L’office notarial est implanté en alignement de la voie et présente un plan régulier U, orientée nord-sud. Plus précisément, ce plan est composé d’un corps central et de deux petites ailes en retour, plus basses.

 L’immeuble est construit en maçonnerie de moellons de grès, recouverte d’un enduit décoratif. Sa toiture se compose de deux longs pans pour le corps central et de deux longs pans et d’une croupe pour les ailes en retour. L’ensemble est couvert en tuiles plates. Quatre souches de cheminées massives en brique sont réparties à chaque extrémité du bâtiment.

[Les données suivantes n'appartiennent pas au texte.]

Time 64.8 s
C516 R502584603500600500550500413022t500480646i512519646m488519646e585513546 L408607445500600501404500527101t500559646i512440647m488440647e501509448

L’édifice principal se développe sur quatre niveaux se déclinant en un rez-de-chaussée légèrement surélevé (par des caves semi-enterrées d’un plan original en forme de H, voûtées en berceau et ventilées par deux soupiraux en façade principale), deux étages carrés et un comble en surcroit. En revanche, les deux ailes en retour s’élèvent sur trois niveaux : un rez-de-chaussée surélevé, un étage carré et des combles.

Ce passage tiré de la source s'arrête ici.